The stacking, layering and interplay of shapes is at the base of architecture. Simple forms compose more complex ones; the cylinder, flared out at the bottom and tapered, becomes the shaft; a rectangle designed, perhaps indented and ornamented becomes a molding, a block becomes a plinth or a pedestal. Toward this elemental understanding of architecture, students will be guided in the use of a “kit of parts”, composed of cardboard forms and/or wooden elements.
(figure available in print form)
From the condensed perspective of historical hindsight, we are able to analyze the flow of architecture. Indeed, the history of architecture blends with the architecture of history. It is important, then, to appreciate an overview, not only of the evolution of basic shapes and spaces, but they way they were imposed upon by five key elements. These include:
-
1. Needs. Why do people need buildings? What were man s earliest structures and how did they evolve? What are the physical, psychological, spiritual and other needs of a building?
-
2. Technology. How is a building is built? How is a building affected by the environment? How do new tools and new construction techniques (ex. the Roman arch) affect the prevailing architecture thought?
-
3. Culture. What is the symbolic language of architecture? What are the rituals, signs, symbols and other elements that compose the language of architecture?
-
4. Climate. How does the building deals with nature? What types of buildings and details are suited for each type of culture (example, a pitched roof for a snowy region, light colored walls and small windows in hot dry areas)?

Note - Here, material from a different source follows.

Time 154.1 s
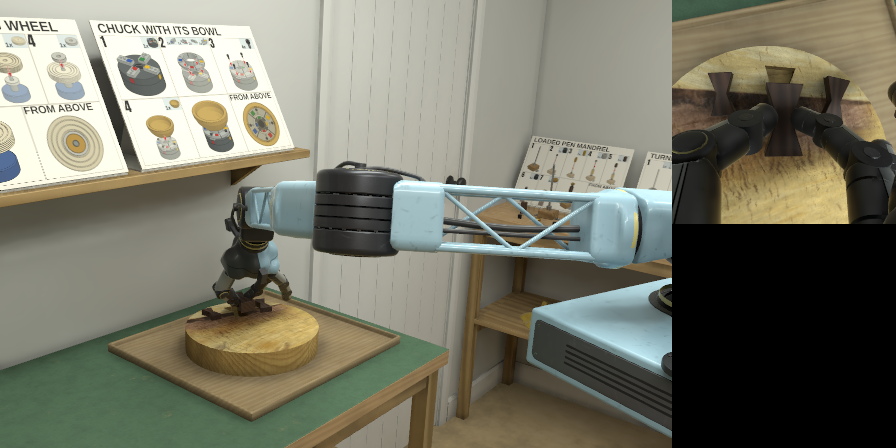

We will also explore the periods of architecture, following the somewhat superficial but nevertheless intriguingly capsulized format suggested in Architecture for Beginners.
While a brief overview will be given taking into account such cultures as Early Civilization 5000 BC-4 AD, ancient Egypt (including the building of the pyramids), and others, the focus will be on Greek, Roman, Gothic and Victorian architecture.

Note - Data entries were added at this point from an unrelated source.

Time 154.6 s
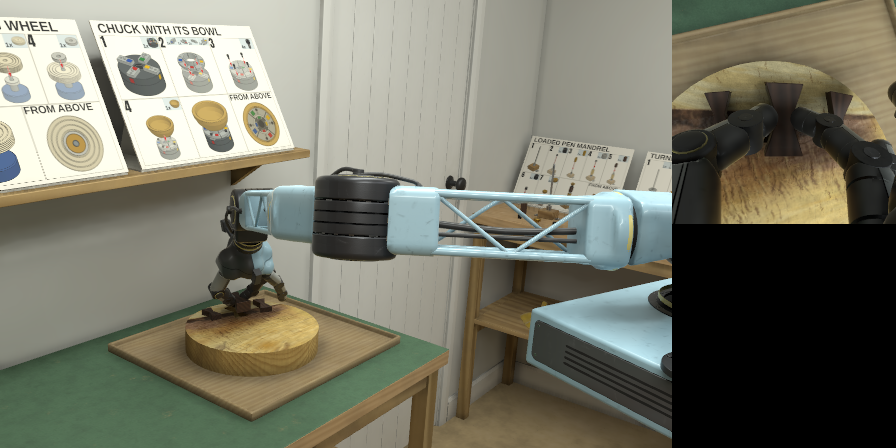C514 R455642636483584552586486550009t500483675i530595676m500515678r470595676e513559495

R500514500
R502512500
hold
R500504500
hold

(figure available in print form)
Particular attention will be given to the colonnade along with the evolution of the three Greek orders of columns.

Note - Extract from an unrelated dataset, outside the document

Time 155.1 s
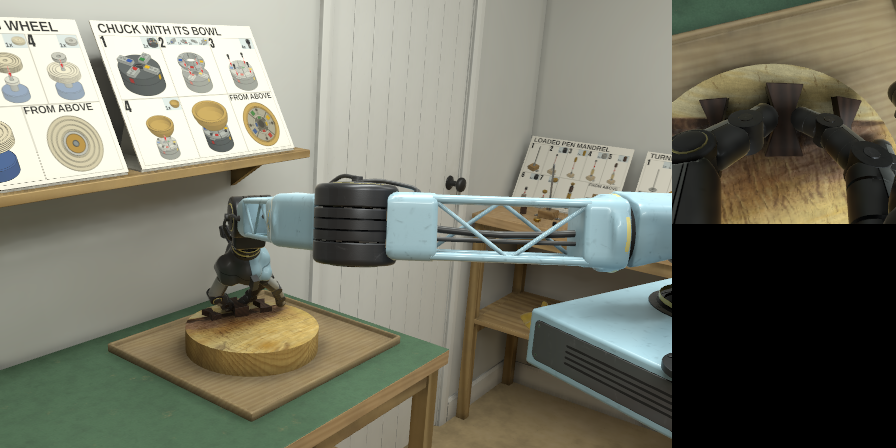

(figure available in print form)
-
1. Doric Order. This is similar to the Tuscan order, but not as stubby. It is thought of as “male” architecture—strong, firm and almost military in connotation. One feature of a Doric column is the inclusion of a triglyph (a vertical element with two half-channels) in the frieze (the middle part of the entablature). It also has a square block on the underside of the corona (a part of the cornice) and conical pieces below the triglyphs. Unlike the elaborate Corinthian design, the capital is simple—just a sort of square slab supported by a molding(s).
-
2. Ionic Order. This order is evidenced by a voluted capital (a capital in the shape of a whirl or spiral) and has small closely-placed blocks on the cornice.
-
3. Corinthian Order. The capital is perhaps its most striking feature, depicting a “peeled back” look, or the unfurling of leaves.
(figure available in print form)
(figure available in print form)
(figure available in print form)
The Romans borrowed heavily from the Greeks, inflating their ideas into Roman architecture, building fortress-like buildings with emphatic fronts and showcasing their invention, the arch. The civil and military architecture of Rome took the five orders (the Doric, Ionic and Corinthian plus Tuscan and Composite) which they perceived as the essence or architecture and wedded them to elaborate configurations of arches and vaulted multi-story buildings. The orders became not only ornament but, as actual controls which made the building speak. They became, in a way, ceremonies, celebrations of structure and expression of the most integrated sort.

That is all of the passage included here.